The Cornered Cat
Marketing

A few days ago, A Girl and Her Gun posted this as her status on Facebook:

Got a request to post about a site(I have received several recently, some are good). It’s a gun range and the tagline is fun and safety. Big long section on attention to detail and saefty. The site has a host of half naked chicks ALL with their guns in the air and ALL with fingers on the trigger. Anyone want to guess what my answer was??

Like AGirl, I don’t care a bit how a woman chooses to make her living, as long as it’s legal and harms no one else. However, I agree with her that the image of women handling firearms dangerously or carelessly isn’t one I want to promote and it sure isn’t one I want to encourage. That’s something I’ve worked against for more than ten years now, after all. The old joke about how guys won’t even notice the firearm in the picture—let alone what the woman’s trigger finger is doing—just doesn’t cut it for me. I wouldn’t want to be associated with any company that pictures dangerous behavior in their ads.

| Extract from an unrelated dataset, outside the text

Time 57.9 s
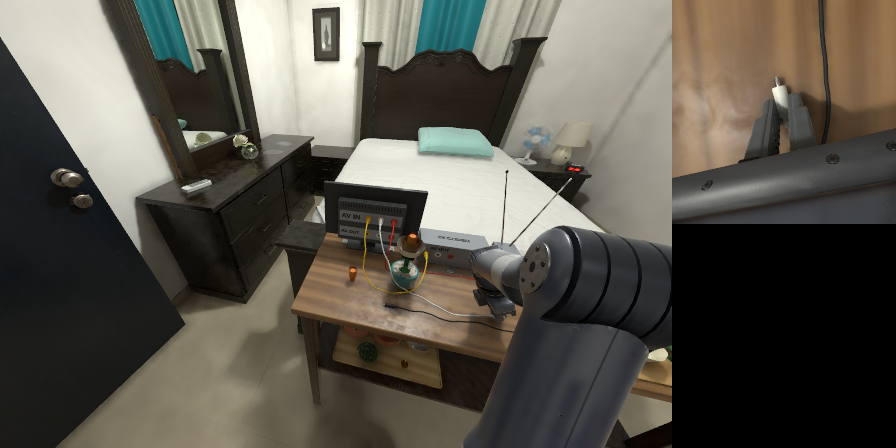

But there’s something else I wanted to say about this. Two things, really. First, I’m a capitalist and a believer in both free speech and a free market. When marketing offends or simply fails to reach its intended audience, the audience should simply walk away. And for the most part, we do. I don’t have a problem with this at all. It’s the way things should work in a free society.

My second point relates directly to my first: I avoid buying guns or gun-related products from companies that use near-naked, “sex sells” marketing because such ads make it clear that the company does not want my business, or the business of any other woman. Oh, they’re happy enough to sell stuff to us, if we’re willing to buy it from them. But they aren’t after our business. Marketing efforts like this just show that the company marketing managers don’t believe women are part of the gun-buying public, and that they don’t care whether we buy from them or not. If they did want our dollars, they would tone down the pure sex sale, and go instead for an approach that could appeal to all of us.

When a company isn’t after our business, why should we give it to them?